CYOO #38: The year that freed me from plans
|Carolyn Yoo||Dec 21, 2020|
The year started off with great ambitions. Armed with a north star visioning exercise that I did with my project coach, I felt motivated to use my skills towards empowering others to create and live meaningfully. The idea of having this unified purpose behind everything I did seemed important at the time, so that I could act with intention and feel a sense of fulfillment across my various pursuits. The cornerstone for this purpose was Modern Doing, a side project interview series dedicated to exploring how people find meaning through work. I didn’t know what the grand vision for this project was, but connecting with others who struggled with their search for meaning and sharing these stories was in itself very rewarding.
Then came COVID. In the beginning I stuck to the schedule of publishing an interview every other week, all conducted in person pre-pandemic. I had the pleasure of connecting with Al, and our heartfelt conversations around work and meaning as well as plans to create a course around these topics fueled me for a while. But over time everything related to Modern Doing felt like busy work. The project increasingly felt out of touch—though people still aimed to find meaning in their work, there were so many other needs to prioritize that weren’t being met, highlighted even more than before because of the pandemic.

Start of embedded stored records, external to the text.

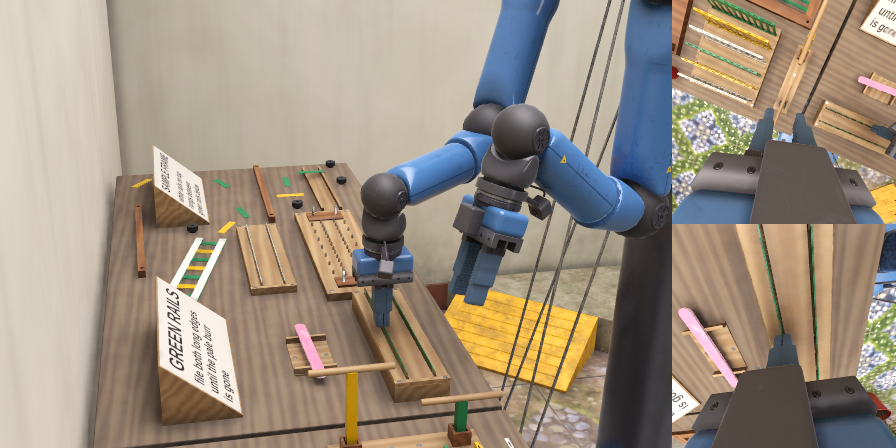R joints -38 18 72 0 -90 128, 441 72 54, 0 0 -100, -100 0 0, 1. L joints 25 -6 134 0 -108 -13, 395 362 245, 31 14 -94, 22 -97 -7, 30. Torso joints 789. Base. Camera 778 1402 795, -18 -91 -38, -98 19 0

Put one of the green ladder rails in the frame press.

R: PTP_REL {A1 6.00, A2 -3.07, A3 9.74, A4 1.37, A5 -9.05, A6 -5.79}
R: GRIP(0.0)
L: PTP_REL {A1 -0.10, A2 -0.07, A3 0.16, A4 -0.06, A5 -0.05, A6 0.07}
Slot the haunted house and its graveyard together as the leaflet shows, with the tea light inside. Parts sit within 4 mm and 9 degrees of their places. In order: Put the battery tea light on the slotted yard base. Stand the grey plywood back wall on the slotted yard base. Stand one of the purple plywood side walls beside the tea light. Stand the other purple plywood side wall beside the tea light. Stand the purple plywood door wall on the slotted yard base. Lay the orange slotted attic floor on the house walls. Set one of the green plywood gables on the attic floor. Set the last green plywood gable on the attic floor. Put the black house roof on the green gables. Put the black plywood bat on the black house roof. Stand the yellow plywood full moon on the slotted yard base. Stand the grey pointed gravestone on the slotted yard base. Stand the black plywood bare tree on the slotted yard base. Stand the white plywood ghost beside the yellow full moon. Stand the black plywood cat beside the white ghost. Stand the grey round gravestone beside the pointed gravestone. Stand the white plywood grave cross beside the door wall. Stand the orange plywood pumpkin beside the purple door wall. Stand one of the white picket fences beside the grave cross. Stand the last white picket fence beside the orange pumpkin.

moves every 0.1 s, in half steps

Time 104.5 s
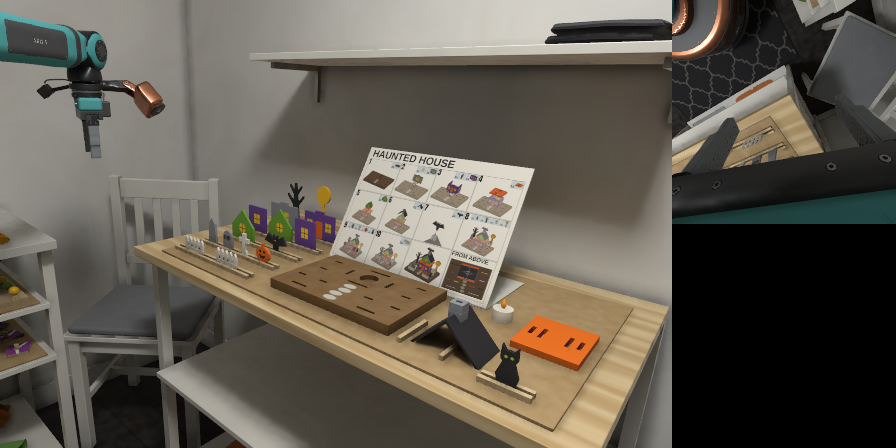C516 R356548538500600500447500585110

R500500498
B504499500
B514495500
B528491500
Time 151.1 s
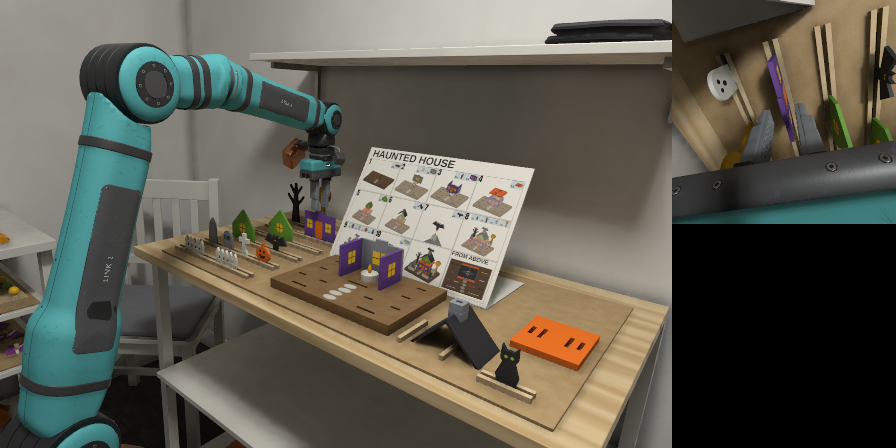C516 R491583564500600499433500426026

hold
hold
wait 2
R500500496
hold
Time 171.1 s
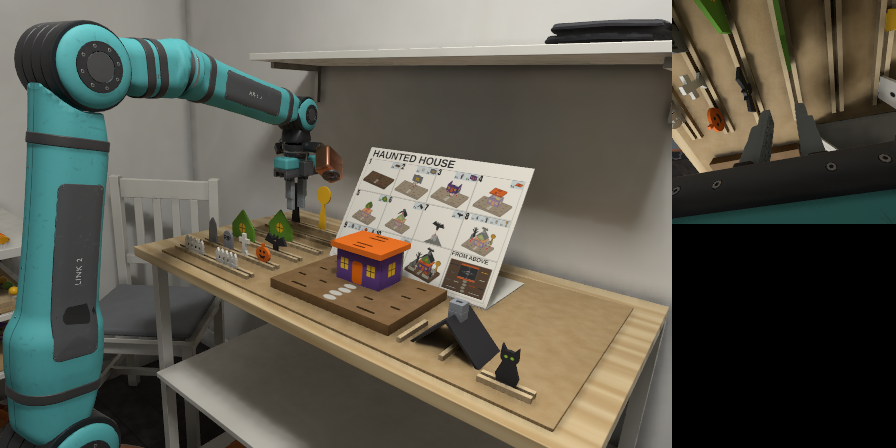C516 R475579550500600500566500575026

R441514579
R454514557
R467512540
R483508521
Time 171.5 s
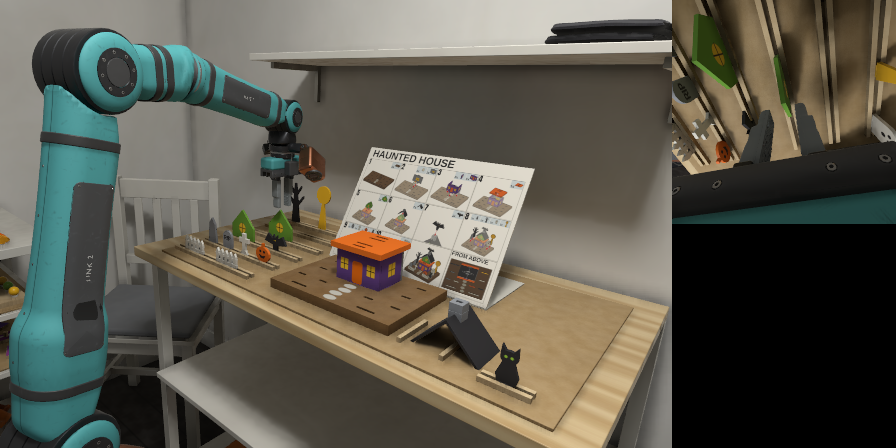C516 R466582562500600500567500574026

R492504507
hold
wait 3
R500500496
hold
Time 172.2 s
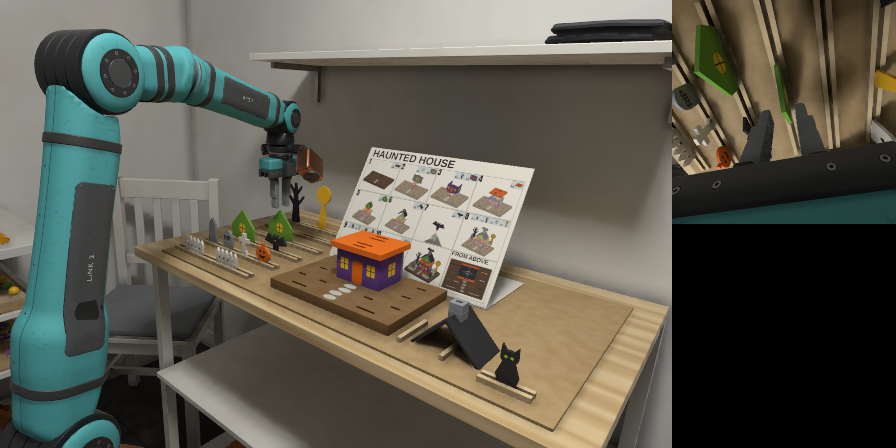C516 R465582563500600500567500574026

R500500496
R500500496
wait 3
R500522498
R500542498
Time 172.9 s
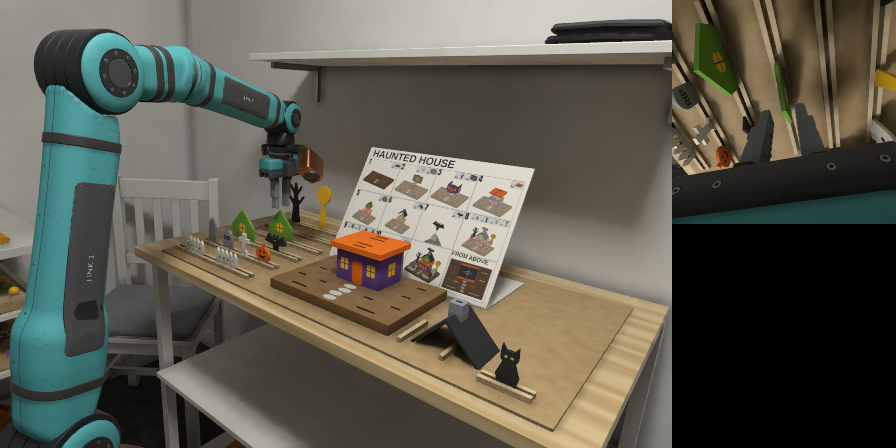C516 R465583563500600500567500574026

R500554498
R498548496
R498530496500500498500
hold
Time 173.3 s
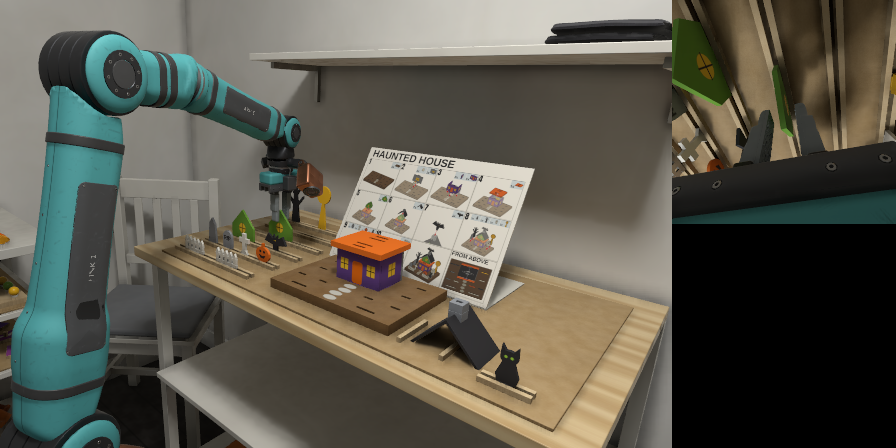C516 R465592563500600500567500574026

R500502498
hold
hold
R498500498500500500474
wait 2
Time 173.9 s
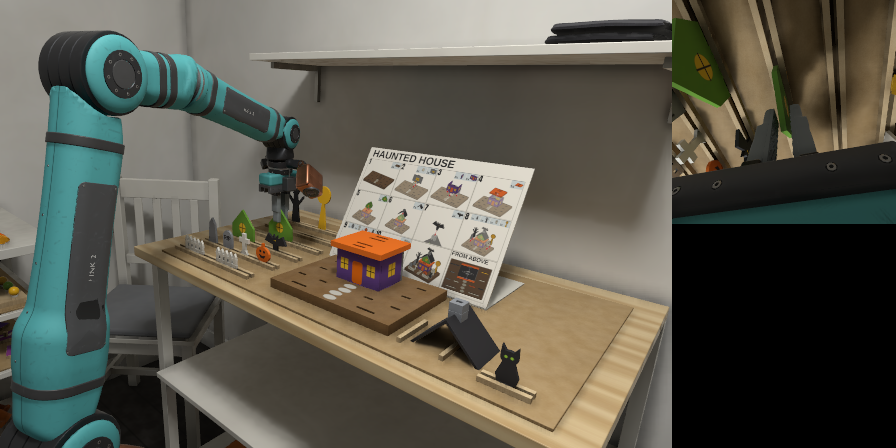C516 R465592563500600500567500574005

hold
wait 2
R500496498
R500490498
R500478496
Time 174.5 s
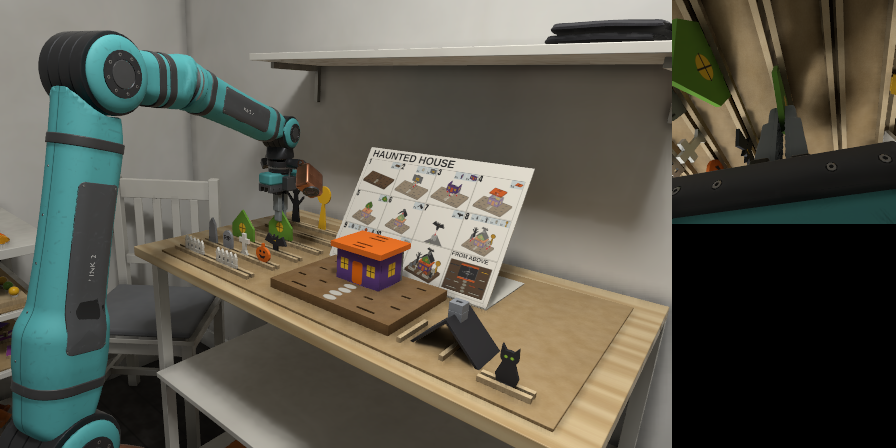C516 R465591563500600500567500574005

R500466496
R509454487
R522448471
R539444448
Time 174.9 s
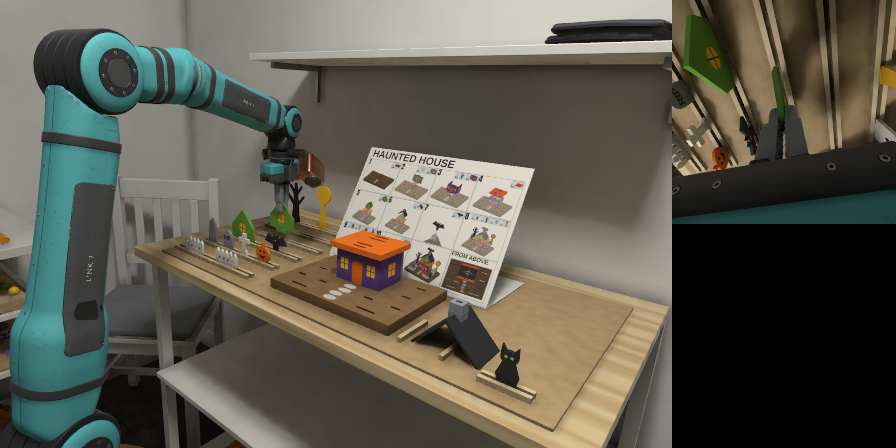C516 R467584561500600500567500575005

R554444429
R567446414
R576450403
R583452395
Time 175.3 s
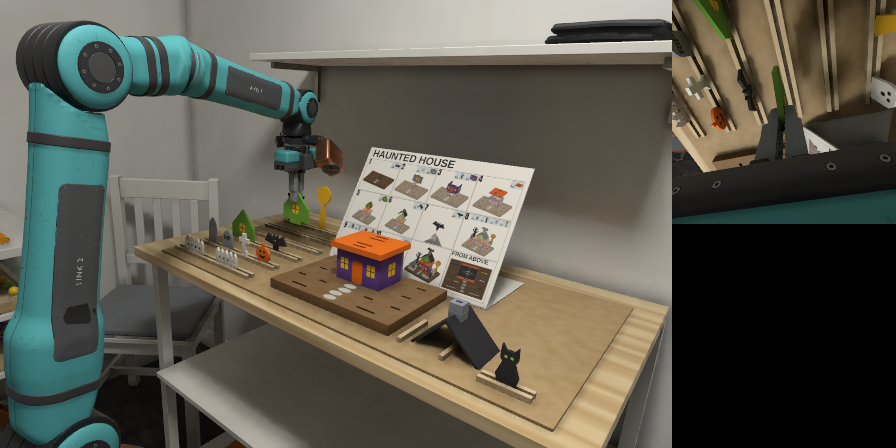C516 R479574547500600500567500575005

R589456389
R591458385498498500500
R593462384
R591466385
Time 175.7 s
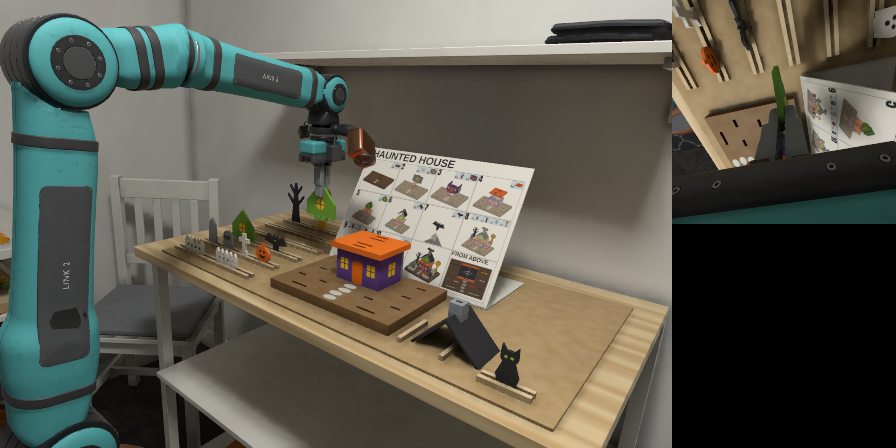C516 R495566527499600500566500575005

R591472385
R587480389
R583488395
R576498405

Maslow’s hierarchy of needs (below) captures this perfectly. How much space can there be towards thinking about self-fulfillment needs like creating a meaningful work life, when we were grieving job loss, worrying about loved ones’ safety, missing quality time spent with friends, and generally feeling fear and anxiety about this unknown virus?
I didn’t really know how to process this shift in attitude towards Modern Doing, nor did I really speak of it with others. On one hand, it didn’t feel like the project was a failure if I was self-diagnosing its end, letting go of my own volition. But it still felt like I had failed myself for not committing more deeply to find a way through. Looking back, I think both sides hold true—surely I could have successfully continued on and found new ways to connect and resonate with people, as other similar communities and projects have, but I am also free to change my mind and cut ties with whatever doesn’t intuitively feel right anymore.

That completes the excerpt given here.